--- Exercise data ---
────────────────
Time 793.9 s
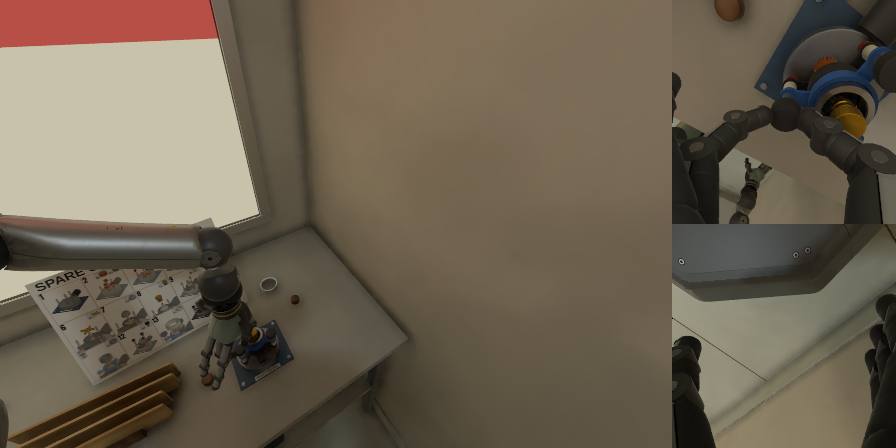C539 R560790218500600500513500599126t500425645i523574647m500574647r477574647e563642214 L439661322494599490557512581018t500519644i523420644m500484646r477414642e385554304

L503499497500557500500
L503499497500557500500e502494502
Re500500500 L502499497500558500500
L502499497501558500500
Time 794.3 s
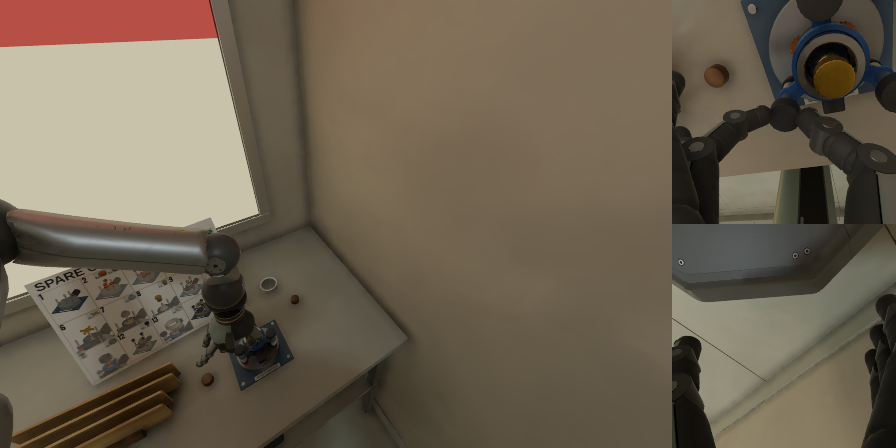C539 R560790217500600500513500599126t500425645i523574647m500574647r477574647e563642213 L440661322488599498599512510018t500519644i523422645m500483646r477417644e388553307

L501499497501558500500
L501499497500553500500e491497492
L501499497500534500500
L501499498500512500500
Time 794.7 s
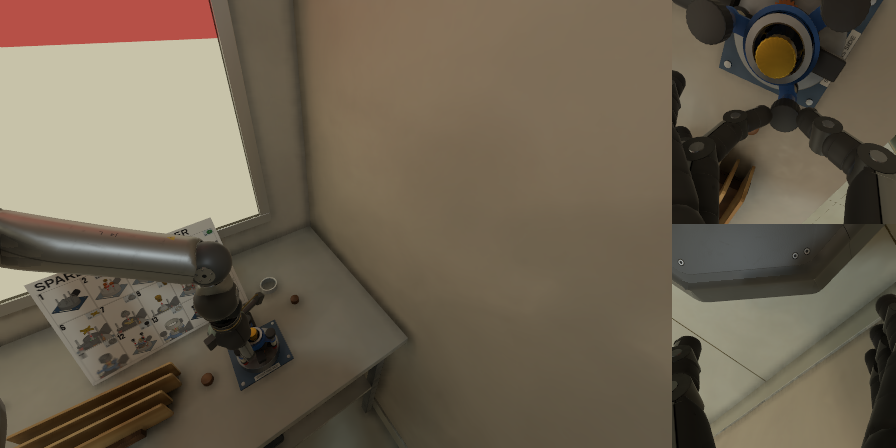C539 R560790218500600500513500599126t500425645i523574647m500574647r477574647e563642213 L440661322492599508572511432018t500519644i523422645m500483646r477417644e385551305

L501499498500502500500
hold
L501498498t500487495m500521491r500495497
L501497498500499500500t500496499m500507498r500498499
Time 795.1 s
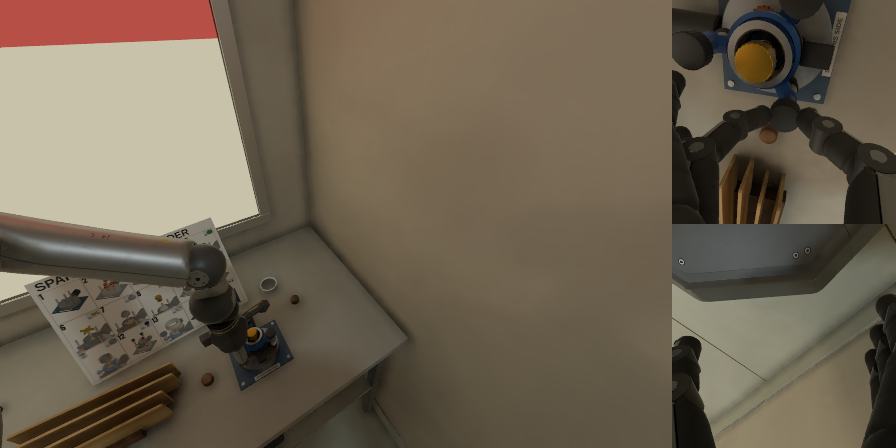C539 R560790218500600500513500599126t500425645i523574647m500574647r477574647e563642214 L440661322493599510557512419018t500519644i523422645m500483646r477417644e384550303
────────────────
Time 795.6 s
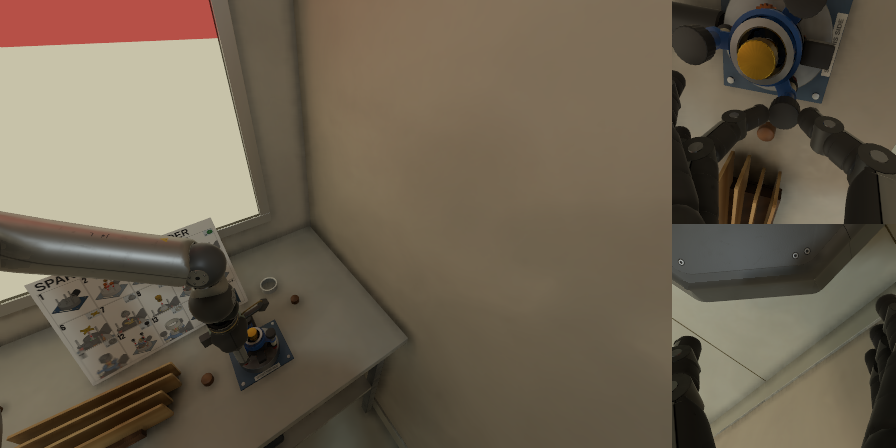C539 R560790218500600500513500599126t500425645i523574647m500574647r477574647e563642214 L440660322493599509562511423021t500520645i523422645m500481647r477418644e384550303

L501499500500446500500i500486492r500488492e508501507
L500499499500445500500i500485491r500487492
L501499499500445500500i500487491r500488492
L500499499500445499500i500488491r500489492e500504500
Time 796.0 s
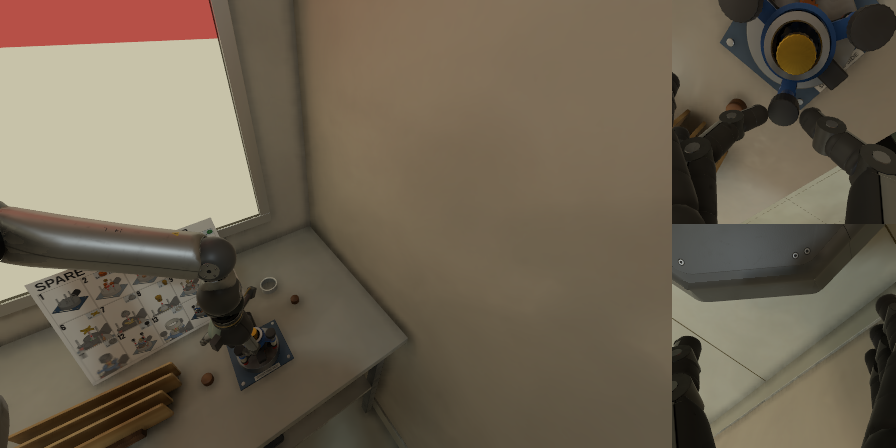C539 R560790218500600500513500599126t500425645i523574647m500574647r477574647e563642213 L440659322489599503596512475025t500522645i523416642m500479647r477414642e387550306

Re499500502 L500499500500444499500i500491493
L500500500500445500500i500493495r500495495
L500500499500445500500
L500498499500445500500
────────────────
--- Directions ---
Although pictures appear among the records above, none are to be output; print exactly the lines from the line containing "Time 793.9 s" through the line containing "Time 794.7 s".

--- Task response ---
Time 793.9 s
C539 R560790218500600500513500599126t500425645i523574647m500574647r477574647e563642214 L439661322494599490557512581018t500519644i523420644m500484646r477414642e385554304

L503499497500557500500
L503499497500557500500e502494502
Re500500500 L502499497500558500500
L502499497501558500500
Time 794.3 s
C539 R560790217500600500513500599126t500425645i523574647m500574647r477574647e563642213 L440661322488599498599512510018t500519644i523422645m500483646r477417644e388553307

L501499497501558500500
L501499497500553500500e491497492
L501499497500534500500
L501499498500512500500
Time 794.7 s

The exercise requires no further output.